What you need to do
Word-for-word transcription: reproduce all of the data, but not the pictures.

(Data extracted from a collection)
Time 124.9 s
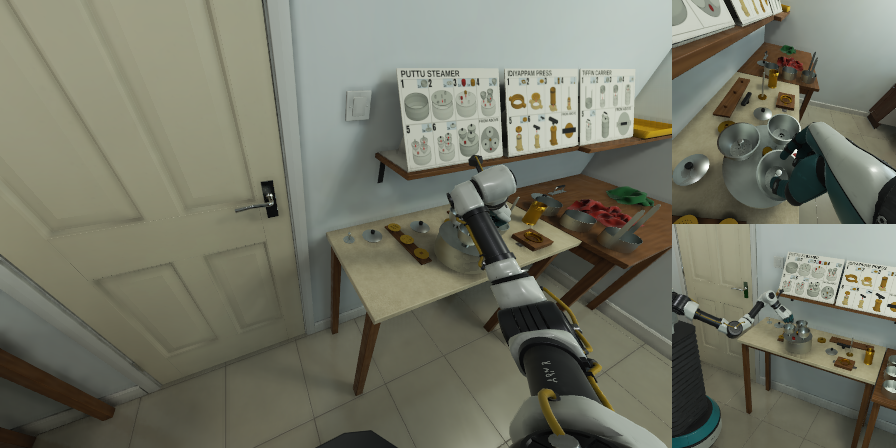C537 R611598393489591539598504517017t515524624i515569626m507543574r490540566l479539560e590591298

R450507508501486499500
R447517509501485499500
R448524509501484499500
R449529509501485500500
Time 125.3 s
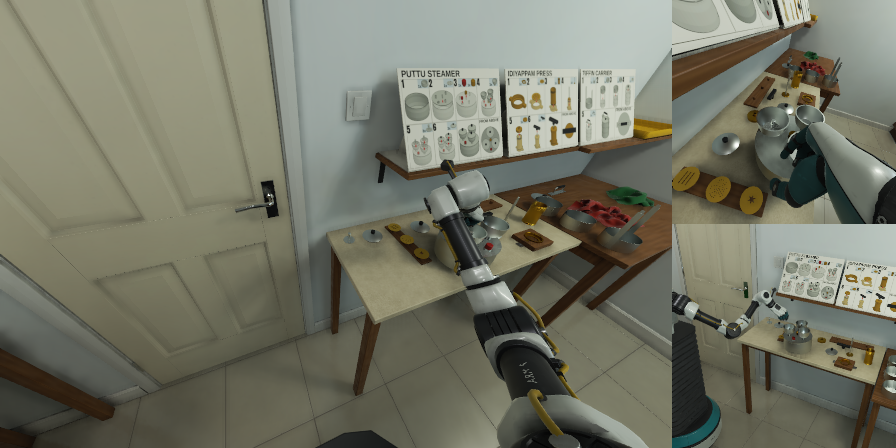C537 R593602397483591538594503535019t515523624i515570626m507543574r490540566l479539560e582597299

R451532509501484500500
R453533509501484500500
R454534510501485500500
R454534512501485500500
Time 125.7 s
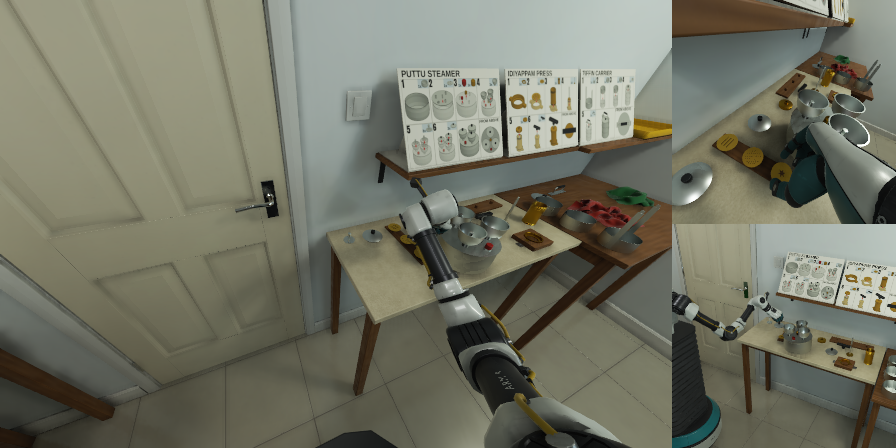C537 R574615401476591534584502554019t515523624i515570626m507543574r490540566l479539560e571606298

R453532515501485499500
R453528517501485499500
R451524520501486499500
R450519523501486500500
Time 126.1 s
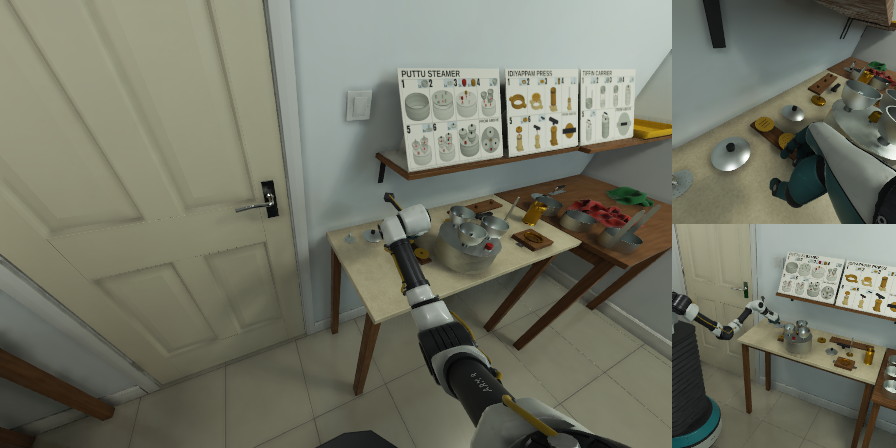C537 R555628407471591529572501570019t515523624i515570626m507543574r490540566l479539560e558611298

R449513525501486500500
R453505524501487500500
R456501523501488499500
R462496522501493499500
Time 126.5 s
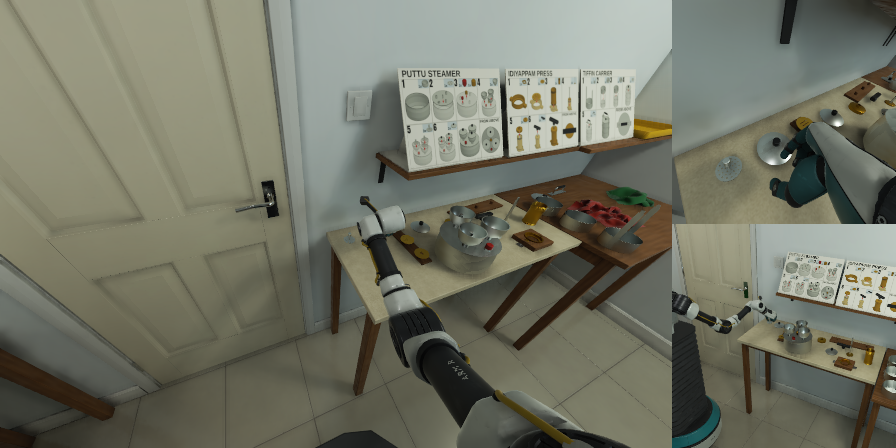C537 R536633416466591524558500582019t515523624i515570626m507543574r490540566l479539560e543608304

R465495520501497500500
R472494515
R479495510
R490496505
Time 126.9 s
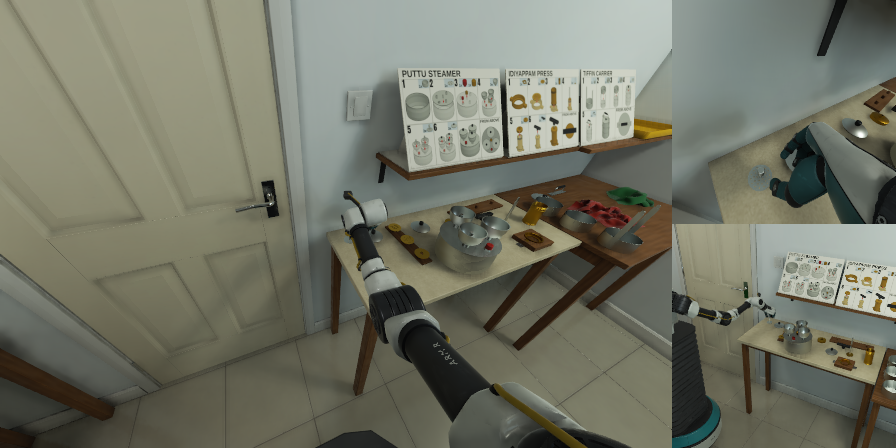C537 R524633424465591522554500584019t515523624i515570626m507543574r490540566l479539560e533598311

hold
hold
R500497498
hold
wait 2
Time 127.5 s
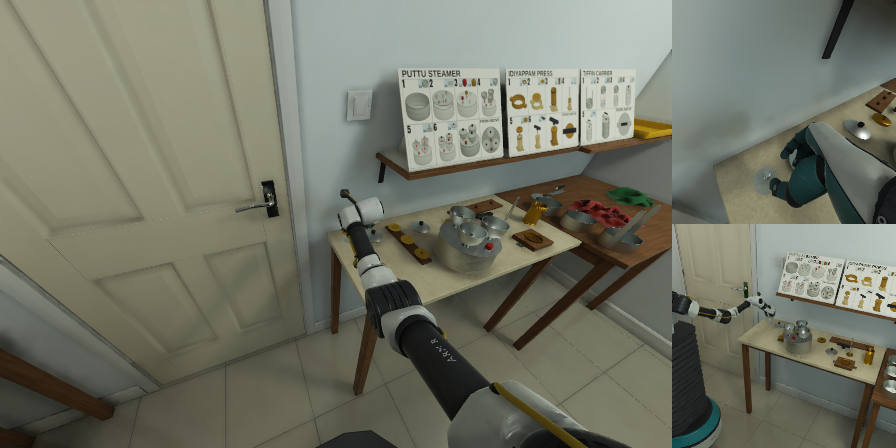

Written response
Time 124.9 s
C537 R611598393489591539598504517017t515524624i515569626m507543574r490540566l479539560e590591298

R450507508501486499500
R447517509501485499500
R448524509501484499500
R449529509501485500500
Time 125.3 s
C537 R593602397483591538594503535019t515523624i515570626m507543574r490540566l479539560e582597299

R451532509501484500500
R453533509501484500500
R454534510501485500500
R454534512501485500500
Time 125.7 s
C537 R574615401476591534584502554019t515523624i515570626m507543574r490540566l479539560e571606298

R453532515501485499500
R453528517501485499500
R451524520501486499500
R450519523501486500500
Time 126.1 s
C537 R555628407471591529572501570019t515523624i515570626m507543574r490540566l479539560e558611298

R449513525501486500500
R453505524501487500500
R456501523501488499500
R462496522501493499500
Time 126.5 s
C537 R536633416466591524558500582019t515523624i515570626m507543574r490540566l479539560e543608304

R465495520501497500500
R472494515
R479495510
R490496505
Time 126.9 s
C537 R524633424465591522554500584019t515523624i515570626m507543574r490540566l479539560e533598311

hold
hold
R500497498
hold
wait 2
Time 127.5 s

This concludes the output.